The reusable grocery bag is a way to avoid paper or plastic when packing your food wares. It’s an easy way to save on the needless use of disposable grocery bags. But does this come at an unexpected cost or create an unanticipated consequence? Could this be having an impact on foodborne illness?
Recently, I was reading an article about a study involving the contents of these empty reusable shopping bags. The contents of an empty bag, you might ask? You bet.
The study found that 64% of the reusable bags tested were contaminated with some level of bacteria and close to 30% had elevated bacterial counts higher than what’s considered safe for drinking water. Further, 40% of the bags had yeast or mold, and some of the bags had an unacceptable presence of coliforms, fecal intestinal bacteria such as E. coli, when there should have been zero bacteria.
It seems that people aren’t washing the bag insides on a regular basis. Use after use of these bags without disinfection is proving to be a potential danger. A chicken package can leave a trace of Salmonella and Campylobacter. Fresh fish could be leaving samples of Listeria and Norovirus and that hamburger package could be leaving behind the dreaded E. coli O157:H7 bacterium. E. coli O157:H7 is a pathogen sometimes associated with ground beef. The bacterium is responsible for very intense food poisoning and when complications from that food poisoning arise, we see terrible diseases like hemolytic uremic syndrome (HUS), a blood disease that typically attacks the young and elderly and which sometimes leads to an even more tragic complication, death.
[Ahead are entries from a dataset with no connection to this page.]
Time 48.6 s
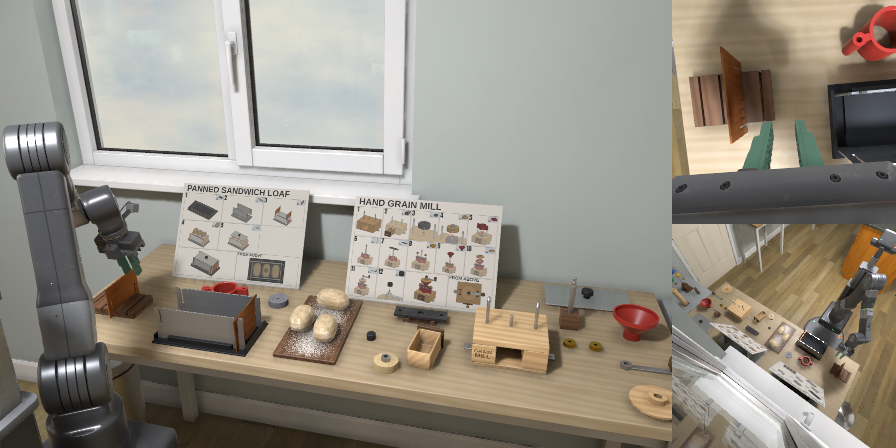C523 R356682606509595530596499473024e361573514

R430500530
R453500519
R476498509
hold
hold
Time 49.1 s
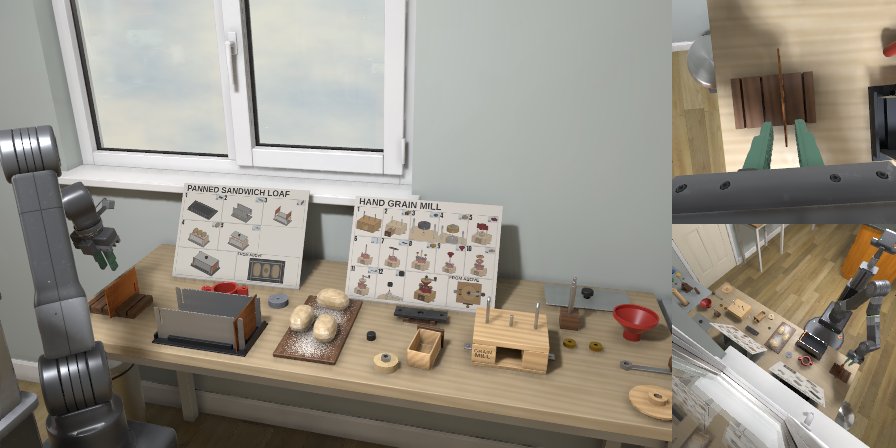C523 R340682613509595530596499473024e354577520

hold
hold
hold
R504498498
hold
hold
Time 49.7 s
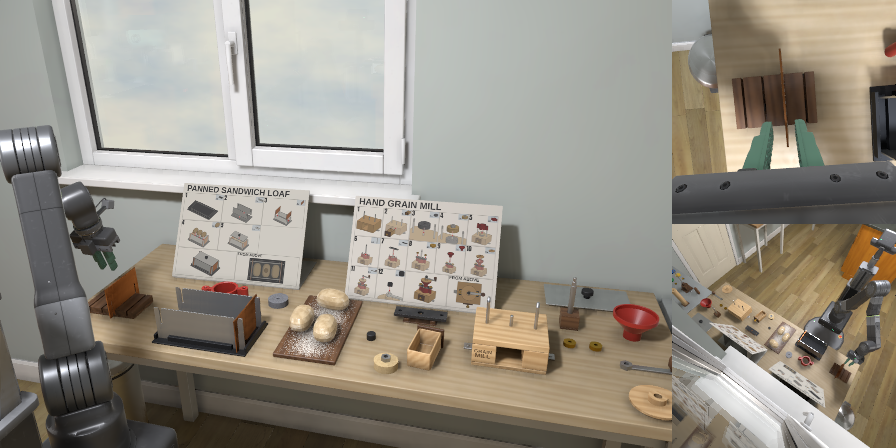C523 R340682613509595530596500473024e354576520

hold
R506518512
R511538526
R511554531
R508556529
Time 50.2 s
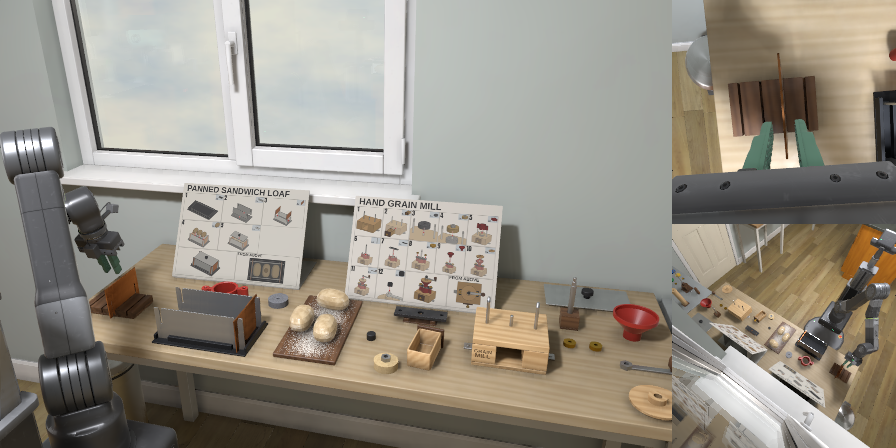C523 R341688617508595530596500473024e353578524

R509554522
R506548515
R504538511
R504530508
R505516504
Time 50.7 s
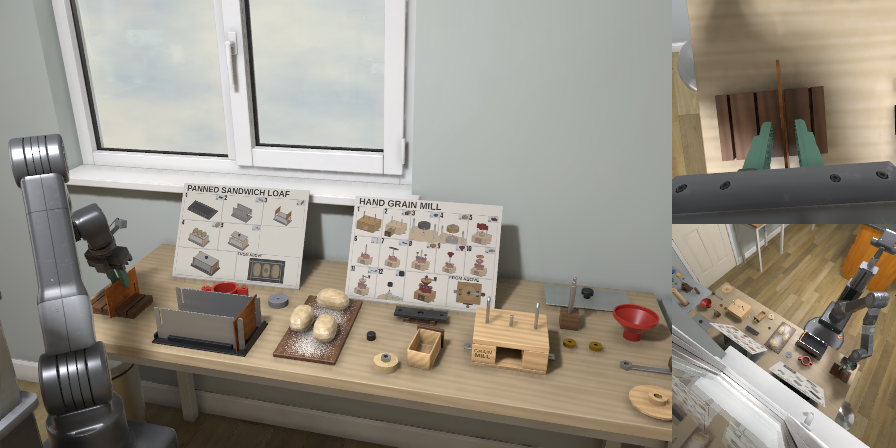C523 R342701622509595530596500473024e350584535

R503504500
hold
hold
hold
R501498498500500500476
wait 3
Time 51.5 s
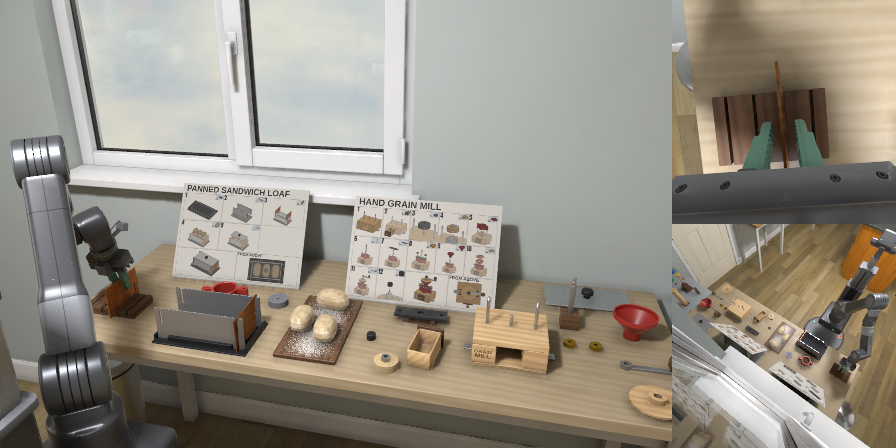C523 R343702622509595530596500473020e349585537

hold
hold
As little as 10 E. coli O157:H7 bacteria could be enough to cause sickness; just the smallest traces of this bacterium can cause serious problems. Problems no family should have to face. The threat of foodborne illness needs to be weighed against the environmental impact. One question to consider is… does it make more sense to use the disposable plastic bag provided by your grocer?
Maybe the solution doesn’t have to involve abandoning the reusable kitchen bag. Keeping the bags specifically for fresh produce and dry goods separate from bags for meats might help. Disinfecting the bags after every use might also help. Shopping shouldn’t have to be a choice between doing what’s best for the earth and doing what’s best for your family. Exploring options as suggested above may make these choices not necessarily mutually exclusive.